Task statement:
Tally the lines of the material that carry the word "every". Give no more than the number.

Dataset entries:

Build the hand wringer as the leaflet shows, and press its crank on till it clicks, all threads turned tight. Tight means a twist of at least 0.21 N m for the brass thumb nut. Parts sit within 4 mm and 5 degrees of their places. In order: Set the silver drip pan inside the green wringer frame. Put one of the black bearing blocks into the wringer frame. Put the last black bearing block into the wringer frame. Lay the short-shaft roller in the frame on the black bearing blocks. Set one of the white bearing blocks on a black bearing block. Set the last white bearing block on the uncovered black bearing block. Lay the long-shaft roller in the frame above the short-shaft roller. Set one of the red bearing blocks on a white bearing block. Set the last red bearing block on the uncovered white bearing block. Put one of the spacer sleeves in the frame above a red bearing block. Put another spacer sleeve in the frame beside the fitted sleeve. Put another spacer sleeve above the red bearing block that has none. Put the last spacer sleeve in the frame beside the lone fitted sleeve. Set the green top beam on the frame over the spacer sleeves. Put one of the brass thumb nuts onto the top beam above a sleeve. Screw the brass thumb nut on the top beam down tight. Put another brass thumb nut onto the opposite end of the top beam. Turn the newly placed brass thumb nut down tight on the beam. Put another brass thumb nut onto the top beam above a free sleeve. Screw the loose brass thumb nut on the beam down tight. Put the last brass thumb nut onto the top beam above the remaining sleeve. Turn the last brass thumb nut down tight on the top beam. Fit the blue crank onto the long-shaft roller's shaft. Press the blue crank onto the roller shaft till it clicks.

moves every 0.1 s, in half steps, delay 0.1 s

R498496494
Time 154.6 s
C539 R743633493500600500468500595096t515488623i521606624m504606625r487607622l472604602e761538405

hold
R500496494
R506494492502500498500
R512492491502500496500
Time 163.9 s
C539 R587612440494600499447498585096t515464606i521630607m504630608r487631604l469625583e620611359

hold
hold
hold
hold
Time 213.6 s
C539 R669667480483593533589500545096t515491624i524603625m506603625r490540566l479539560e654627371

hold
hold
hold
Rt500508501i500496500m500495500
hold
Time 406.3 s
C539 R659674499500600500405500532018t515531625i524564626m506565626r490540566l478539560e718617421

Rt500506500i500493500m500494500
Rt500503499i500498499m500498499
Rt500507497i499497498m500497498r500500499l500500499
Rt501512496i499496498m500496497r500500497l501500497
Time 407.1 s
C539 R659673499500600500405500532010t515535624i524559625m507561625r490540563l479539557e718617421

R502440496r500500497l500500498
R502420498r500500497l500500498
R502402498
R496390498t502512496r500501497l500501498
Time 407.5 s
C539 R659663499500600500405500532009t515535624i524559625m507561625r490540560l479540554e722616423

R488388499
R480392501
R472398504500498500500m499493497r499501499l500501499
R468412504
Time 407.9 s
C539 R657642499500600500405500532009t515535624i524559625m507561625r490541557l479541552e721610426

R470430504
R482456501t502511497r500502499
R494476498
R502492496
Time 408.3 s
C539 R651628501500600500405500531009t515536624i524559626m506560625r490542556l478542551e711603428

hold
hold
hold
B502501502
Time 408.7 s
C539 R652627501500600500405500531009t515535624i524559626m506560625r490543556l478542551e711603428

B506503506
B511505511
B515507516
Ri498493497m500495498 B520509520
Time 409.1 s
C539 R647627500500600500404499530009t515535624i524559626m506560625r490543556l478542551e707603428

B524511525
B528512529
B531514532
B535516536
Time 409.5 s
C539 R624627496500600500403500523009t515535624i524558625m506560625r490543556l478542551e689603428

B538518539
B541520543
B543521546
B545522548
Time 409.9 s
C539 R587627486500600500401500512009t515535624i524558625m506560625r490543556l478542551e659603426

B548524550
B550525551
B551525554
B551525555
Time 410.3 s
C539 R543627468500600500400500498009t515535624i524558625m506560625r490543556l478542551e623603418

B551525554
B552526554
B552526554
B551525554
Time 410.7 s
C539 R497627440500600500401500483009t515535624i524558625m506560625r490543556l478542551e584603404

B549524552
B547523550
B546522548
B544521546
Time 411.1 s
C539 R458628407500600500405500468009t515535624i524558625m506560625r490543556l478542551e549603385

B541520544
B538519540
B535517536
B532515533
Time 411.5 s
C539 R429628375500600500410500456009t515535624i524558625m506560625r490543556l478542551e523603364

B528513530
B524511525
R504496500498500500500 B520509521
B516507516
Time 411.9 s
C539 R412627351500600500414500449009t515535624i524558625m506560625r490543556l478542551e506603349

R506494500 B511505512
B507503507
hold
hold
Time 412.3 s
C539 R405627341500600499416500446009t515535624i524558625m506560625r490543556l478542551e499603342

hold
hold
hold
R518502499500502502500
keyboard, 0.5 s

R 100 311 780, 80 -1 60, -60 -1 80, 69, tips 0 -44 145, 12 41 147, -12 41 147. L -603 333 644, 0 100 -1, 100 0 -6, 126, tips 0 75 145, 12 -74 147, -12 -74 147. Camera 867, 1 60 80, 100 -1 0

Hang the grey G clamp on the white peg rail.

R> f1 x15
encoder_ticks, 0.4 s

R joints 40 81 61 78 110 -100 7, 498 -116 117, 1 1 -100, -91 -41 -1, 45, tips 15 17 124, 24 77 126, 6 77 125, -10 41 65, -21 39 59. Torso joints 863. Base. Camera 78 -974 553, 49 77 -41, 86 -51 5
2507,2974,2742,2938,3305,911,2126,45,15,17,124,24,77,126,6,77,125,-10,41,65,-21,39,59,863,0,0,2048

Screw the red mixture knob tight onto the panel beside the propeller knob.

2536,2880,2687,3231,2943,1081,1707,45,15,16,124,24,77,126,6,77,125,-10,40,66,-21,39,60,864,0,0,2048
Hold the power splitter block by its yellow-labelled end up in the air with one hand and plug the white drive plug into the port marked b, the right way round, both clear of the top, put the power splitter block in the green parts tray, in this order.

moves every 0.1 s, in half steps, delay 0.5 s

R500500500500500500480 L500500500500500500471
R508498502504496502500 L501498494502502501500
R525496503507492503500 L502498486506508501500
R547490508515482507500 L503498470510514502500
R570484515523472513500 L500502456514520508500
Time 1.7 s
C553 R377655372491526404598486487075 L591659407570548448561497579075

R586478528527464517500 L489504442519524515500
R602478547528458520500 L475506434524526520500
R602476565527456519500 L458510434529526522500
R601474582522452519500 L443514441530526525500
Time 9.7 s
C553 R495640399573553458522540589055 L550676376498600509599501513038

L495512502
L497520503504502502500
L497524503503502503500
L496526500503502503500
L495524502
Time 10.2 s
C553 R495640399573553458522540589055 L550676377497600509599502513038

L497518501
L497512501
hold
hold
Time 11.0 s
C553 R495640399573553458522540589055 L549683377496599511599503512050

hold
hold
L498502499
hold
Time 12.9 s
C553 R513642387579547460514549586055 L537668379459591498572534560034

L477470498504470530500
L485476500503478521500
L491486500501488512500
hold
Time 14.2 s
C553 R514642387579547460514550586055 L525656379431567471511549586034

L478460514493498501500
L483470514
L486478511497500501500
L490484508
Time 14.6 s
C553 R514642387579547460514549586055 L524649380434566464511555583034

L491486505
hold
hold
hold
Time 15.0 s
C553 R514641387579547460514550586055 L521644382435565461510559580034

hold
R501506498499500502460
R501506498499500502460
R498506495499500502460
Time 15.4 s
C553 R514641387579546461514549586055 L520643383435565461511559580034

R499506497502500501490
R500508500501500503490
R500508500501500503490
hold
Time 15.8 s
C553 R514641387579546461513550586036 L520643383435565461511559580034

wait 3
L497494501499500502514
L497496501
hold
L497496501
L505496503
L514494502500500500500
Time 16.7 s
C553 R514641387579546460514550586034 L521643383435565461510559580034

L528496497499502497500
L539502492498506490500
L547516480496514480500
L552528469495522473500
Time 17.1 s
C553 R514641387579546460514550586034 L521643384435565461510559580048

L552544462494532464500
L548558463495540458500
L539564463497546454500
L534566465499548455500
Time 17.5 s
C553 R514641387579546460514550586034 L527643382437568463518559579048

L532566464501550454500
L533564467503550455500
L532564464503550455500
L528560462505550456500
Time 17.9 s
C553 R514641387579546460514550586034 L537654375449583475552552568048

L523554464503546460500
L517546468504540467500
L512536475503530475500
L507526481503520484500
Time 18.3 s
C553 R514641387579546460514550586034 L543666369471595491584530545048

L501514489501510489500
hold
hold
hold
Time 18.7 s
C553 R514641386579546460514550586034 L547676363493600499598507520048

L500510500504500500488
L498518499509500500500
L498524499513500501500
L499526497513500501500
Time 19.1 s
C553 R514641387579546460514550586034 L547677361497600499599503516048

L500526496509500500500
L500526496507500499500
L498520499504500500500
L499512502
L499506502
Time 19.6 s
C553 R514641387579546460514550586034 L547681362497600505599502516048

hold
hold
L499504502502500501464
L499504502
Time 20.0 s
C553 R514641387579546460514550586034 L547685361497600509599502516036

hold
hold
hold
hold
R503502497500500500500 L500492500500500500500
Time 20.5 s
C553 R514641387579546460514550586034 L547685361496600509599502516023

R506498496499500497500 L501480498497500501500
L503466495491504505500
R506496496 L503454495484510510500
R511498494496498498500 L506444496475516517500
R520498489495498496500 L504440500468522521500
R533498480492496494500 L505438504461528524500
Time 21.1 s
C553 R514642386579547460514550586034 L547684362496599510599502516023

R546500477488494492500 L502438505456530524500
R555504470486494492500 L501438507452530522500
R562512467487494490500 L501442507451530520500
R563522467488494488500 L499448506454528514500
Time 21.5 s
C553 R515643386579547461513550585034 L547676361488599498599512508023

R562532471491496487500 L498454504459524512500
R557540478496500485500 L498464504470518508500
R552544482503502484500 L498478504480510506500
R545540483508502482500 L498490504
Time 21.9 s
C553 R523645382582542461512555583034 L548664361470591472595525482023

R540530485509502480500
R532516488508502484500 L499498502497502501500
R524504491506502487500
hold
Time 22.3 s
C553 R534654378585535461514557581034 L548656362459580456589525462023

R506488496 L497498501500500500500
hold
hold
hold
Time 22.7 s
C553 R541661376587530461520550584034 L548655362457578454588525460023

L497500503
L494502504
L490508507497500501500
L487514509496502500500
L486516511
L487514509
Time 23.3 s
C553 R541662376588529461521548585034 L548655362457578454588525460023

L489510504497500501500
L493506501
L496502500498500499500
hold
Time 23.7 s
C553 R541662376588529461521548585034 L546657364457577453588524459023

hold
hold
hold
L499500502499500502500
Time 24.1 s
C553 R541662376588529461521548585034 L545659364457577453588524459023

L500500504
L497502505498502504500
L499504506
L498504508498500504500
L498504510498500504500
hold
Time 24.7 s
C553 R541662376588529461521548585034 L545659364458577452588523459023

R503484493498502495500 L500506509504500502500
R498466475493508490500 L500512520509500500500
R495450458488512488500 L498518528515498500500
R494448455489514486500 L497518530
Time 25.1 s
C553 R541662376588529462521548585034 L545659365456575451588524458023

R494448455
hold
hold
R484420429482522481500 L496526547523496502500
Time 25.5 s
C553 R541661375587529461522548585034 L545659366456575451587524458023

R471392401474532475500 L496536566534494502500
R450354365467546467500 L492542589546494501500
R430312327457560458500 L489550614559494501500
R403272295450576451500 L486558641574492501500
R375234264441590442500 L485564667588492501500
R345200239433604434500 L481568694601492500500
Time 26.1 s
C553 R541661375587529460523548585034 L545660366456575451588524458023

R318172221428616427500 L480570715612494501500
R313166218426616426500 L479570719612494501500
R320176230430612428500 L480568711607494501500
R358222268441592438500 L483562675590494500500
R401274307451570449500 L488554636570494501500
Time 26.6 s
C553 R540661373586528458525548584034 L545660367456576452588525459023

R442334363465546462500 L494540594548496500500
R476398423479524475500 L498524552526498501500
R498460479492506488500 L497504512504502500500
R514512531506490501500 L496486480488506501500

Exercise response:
2